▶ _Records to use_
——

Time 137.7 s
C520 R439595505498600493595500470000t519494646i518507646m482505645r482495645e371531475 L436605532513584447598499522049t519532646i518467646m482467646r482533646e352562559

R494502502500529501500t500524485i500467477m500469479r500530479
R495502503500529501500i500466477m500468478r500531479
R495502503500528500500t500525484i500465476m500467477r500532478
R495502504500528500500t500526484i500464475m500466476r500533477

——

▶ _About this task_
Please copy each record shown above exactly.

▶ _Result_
Time 137.7 s
C520 R439595505498600493595500470000t519494646i518507646m482505645r482495645e371531475 L436605532513584447598499522049t519532646i518467646m482467646r482533646e352562559

R494502502500529501500t500524485i500467477m500469479r500530479
R495502503500529501500i500466477m500468478r500531479
R495502503500528500500t500525484i500465476m500467477r500532478
R495502504500528500500t500526484i500464475m500466476r500533477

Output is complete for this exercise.